Weigh yourself correctly

Weigh yourself correctly

Learn how to weigh yourself correctly. Monitoring your weight is difficult when it can fluctuate three to five pounds in a single day. This system will help.

Step 1. Use your own scale

Always use the same scale. Scales that haven’t been calibrated recently can be off by as much as four pounds, so using a variety of scales will make it more difficult for you to monitor gains and losses.

To check your own scale’s accuracy, put a five-pound dumbbell or bag of sugar on it and see what reading you get.

Step 2. Weigh yourself in the morning

Weigh yourself at the same time every day, preferably first thing in the morning, before you eat.

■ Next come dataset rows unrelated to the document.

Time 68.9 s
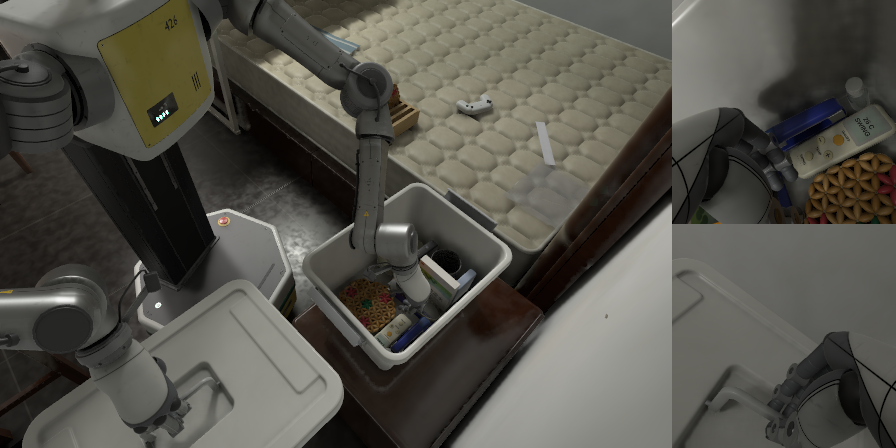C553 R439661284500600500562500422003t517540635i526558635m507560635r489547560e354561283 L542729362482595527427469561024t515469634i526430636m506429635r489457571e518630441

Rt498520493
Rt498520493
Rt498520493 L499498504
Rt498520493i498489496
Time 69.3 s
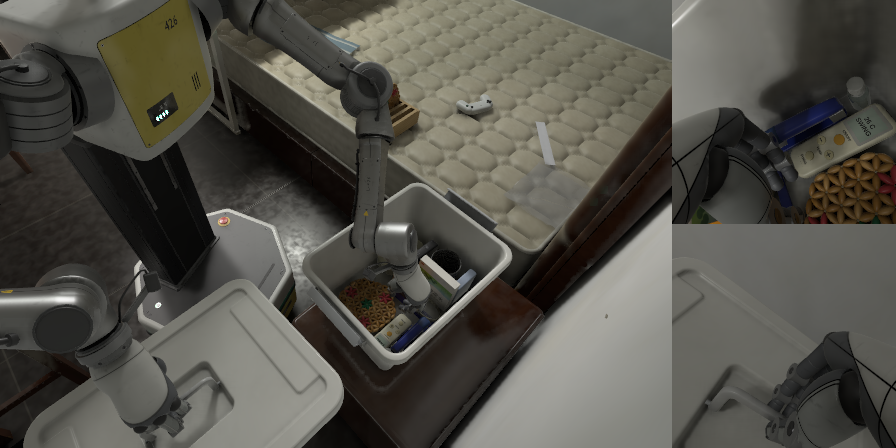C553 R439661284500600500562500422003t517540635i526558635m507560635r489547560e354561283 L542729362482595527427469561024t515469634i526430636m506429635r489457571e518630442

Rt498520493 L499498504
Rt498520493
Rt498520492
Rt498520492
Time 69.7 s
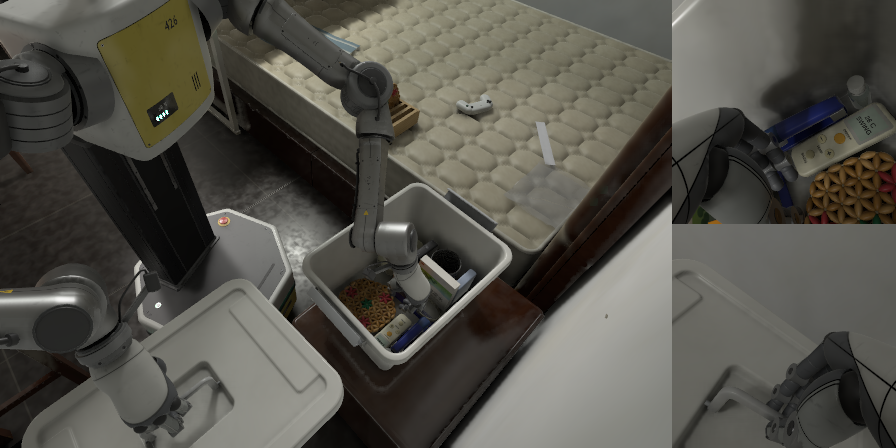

Don’t weigh yourself right after a workout, unless you always weigh yourself right after a workout and never at any other time. Exercising makes you sweat, so the reading may reflect an inaccurate weight decrease.

Step 3. Use a hard surface

Keep your scale on a flat, hard surface; carpeting can affect the reading.

Step 4. Pee before you weigh yourself

Make sure your bladder is empty when you step on the scale.

Step 5. Get naked

Weigh yourself naked or in your underwear; clothes and accessories can add as much as five pounds.

Step 6. Take an average

Weigh yourself on three consecutive days each week, and use the average of those numbers as your weekly weigh-in number.

FACT: In a study of 3,000 dieters, those who weighed themselves daily lost an average of 12 pounds, compared to a 6-pound loss for dieters who did weekly weigh-ins. Dieters who didn’t weigh themselves at all gained four pounds.